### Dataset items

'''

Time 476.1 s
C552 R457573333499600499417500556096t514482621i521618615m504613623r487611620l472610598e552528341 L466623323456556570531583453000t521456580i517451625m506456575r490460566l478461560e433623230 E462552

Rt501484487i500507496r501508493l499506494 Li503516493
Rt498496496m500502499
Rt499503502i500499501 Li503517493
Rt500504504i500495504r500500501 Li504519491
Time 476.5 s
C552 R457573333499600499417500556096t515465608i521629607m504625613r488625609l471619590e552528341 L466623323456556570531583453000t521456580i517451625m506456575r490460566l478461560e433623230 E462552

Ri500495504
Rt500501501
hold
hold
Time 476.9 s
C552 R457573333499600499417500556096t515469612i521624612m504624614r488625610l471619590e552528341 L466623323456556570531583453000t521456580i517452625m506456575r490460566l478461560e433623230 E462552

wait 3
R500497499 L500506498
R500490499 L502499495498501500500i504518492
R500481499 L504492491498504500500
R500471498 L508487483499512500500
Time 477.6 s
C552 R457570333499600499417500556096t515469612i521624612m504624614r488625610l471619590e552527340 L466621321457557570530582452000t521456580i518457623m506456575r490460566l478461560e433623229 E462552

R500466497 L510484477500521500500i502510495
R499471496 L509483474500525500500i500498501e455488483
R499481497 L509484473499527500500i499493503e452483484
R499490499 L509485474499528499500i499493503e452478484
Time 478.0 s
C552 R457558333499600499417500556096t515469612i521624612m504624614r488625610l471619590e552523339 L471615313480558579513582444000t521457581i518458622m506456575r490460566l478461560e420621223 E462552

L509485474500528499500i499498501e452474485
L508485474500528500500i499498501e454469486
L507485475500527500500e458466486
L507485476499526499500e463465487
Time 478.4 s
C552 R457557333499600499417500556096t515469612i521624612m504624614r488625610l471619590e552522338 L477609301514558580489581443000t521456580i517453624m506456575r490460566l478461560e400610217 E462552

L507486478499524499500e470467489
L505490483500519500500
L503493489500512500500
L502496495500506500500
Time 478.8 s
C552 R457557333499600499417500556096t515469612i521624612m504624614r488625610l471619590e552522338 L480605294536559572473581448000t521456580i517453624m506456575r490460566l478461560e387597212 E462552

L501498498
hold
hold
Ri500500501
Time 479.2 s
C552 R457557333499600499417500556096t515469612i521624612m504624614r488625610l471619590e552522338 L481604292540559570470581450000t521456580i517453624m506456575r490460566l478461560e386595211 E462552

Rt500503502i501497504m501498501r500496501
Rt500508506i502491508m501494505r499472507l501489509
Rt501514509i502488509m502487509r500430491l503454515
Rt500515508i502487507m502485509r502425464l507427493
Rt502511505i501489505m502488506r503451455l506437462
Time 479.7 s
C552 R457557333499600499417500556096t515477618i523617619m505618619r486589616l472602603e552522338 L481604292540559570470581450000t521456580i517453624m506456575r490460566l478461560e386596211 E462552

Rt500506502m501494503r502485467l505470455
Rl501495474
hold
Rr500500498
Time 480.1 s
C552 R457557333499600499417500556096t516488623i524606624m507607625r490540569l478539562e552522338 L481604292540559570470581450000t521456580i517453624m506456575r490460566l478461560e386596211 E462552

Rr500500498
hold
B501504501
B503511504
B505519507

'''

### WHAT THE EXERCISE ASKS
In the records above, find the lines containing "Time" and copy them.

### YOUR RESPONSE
Time 476.1 s
Time 476.5 s
Time 476.9 s
Time 477.6 s
Time 478.0 s
Time 478.4 s
Time 478.8 s
Time 479.2 s
Time 479.7 s
Time 480.1 s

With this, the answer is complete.